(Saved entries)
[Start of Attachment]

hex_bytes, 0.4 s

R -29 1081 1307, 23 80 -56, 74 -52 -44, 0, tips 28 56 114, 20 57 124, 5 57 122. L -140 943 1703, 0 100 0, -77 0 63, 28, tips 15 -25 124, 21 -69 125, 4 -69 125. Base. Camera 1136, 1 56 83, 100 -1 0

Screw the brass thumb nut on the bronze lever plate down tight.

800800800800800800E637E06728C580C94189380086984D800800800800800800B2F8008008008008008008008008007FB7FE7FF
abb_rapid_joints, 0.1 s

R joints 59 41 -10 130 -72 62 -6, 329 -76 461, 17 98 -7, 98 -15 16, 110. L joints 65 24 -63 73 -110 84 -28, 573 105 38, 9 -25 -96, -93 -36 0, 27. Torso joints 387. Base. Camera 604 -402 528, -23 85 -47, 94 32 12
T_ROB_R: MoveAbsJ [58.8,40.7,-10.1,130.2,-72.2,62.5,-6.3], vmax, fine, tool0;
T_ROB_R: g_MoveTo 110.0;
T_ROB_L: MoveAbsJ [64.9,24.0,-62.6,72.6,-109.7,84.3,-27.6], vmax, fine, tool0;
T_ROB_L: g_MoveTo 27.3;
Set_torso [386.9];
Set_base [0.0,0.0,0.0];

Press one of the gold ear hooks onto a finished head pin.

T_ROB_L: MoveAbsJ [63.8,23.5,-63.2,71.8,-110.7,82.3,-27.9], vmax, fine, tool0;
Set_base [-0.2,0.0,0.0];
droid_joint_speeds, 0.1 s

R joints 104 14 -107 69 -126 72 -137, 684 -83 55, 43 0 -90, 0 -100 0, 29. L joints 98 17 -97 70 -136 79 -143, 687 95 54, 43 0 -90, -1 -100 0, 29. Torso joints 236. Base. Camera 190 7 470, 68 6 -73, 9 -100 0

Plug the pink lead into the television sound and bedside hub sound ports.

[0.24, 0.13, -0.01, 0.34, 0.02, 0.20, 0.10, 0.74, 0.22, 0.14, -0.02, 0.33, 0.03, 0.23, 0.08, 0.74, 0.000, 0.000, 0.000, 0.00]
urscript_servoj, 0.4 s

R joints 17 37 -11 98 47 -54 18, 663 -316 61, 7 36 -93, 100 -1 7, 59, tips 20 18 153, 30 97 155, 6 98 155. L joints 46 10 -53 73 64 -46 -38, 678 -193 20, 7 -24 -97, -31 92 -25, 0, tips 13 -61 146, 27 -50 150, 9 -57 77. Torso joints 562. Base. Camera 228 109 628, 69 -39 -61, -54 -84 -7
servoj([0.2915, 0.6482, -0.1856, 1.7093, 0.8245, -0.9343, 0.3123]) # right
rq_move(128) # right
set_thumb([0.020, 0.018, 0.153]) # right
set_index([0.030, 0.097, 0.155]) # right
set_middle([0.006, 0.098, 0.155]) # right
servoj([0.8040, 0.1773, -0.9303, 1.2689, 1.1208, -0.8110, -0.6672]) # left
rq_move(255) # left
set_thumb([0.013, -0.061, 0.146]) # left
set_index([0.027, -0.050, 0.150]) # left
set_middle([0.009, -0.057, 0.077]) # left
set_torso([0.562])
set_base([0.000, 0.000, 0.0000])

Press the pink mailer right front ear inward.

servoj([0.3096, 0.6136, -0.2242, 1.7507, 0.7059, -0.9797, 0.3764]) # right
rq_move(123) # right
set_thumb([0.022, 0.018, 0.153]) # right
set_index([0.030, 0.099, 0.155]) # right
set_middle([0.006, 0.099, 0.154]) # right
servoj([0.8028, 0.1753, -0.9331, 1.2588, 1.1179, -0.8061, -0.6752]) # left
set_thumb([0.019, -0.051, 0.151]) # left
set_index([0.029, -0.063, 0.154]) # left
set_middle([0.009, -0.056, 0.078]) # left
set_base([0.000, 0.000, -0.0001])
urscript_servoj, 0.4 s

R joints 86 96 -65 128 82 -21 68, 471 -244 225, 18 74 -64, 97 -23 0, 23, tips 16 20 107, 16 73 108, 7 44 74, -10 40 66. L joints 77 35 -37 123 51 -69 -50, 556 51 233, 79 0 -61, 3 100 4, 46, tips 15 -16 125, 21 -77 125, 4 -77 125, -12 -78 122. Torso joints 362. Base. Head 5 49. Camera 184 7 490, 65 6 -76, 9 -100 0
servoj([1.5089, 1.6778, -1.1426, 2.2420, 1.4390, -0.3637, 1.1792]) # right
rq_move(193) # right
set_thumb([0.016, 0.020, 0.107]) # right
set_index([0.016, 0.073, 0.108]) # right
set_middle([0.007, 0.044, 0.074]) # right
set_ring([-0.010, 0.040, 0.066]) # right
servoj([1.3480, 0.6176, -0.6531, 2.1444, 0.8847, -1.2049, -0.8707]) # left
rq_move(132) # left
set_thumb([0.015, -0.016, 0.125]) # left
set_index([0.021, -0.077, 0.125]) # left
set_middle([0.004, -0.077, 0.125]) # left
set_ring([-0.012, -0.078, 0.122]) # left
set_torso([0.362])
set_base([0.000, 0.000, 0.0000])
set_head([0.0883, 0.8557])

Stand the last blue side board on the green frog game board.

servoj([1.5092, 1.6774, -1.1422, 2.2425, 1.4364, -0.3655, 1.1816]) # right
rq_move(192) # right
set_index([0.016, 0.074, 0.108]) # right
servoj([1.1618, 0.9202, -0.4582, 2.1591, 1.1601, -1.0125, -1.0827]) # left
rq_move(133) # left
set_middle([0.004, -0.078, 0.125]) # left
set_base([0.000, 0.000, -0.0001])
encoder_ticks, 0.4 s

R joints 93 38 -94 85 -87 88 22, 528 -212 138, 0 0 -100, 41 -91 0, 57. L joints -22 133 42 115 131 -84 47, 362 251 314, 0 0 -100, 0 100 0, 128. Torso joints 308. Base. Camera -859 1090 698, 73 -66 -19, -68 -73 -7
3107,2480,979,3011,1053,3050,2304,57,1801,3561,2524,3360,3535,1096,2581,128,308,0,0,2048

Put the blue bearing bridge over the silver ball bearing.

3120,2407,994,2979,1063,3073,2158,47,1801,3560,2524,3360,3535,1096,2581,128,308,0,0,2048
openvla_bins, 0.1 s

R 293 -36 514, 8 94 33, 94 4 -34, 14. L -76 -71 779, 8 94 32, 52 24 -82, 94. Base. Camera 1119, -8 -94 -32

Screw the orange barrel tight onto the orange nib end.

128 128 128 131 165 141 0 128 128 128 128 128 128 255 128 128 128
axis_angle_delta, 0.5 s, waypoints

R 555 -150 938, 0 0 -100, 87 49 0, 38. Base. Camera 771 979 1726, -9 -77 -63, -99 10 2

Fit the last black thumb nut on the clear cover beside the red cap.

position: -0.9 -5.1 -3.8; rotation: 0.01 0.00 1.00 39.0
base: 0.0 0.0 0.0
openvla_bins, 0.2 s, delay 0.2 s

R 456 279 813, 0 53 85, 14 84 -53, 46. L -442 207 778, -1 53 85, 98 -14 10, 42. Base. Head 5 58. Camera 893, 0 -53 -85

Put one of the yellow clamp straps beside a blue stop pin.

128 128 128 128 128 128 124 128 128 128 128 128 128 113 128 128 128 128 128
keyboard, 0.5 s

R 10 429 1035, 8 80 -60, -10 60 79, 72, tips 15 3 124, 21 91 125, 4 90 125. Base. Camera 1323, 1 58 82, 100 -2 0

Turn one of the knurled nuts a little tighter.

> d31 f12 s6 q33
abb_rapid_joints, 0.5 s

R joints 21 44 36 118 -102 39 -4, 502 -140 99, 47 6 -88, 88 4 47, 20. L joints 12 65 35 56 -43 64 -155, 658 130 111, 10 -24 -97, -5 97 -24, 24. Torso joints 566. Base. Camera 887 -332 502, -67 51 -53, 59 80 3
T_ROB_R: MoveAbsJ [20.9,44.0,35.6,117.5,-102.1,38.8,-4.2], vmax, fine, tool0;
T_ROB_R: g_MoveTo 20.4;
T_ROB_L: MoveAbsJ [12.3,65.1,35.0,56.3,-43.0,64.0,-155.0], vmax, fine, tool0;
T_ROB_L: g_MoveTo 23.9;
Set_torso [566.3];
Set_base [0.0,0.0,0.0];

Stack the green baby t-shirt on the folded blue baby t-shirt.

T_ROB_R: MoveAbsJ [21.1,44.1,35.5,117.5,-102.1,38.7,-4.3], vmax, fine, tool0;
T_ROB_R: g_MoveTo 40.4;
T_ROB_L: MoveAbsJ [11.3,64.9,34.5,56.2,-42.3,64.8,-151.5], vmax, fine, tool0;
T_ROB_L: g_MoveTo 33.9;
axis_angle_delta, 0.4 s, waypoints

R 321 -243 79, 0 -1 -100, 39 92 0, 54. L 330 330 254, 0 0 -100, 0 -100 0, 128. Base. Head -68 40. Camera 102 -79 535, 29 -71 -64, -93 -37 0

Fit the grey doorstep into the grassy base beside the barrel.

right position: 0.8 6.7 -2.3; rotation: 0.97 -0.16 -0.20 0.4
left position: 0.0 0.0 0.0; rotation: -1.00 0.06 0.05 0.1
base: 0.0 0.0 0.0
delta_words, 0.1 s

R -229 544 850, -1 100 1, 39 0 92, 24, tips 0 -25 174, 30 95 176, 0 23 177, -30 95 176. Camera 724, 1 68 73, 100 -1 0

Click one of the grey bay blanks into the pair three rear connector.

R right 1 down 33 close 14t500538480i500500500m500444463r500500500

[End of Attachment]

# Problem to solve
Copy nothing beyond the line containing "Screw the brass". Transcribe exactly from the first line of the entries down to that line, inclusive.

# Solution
hex_bytes, 0.4 s

R -29 1081 1307, 23 80 -56, 74 -52 -44, 0, tips 28 56 114, 20 57 124, 5 57 122. L -140 943 1703, 0 100 0, -77 0 63, 28, tips 15 -25 124, 21 -69 125, 4 -69 125. Base. Camera 1136, 1 56 83, 100 -1 0

Screw the brass thumb nut on the bronze lever plate down tight.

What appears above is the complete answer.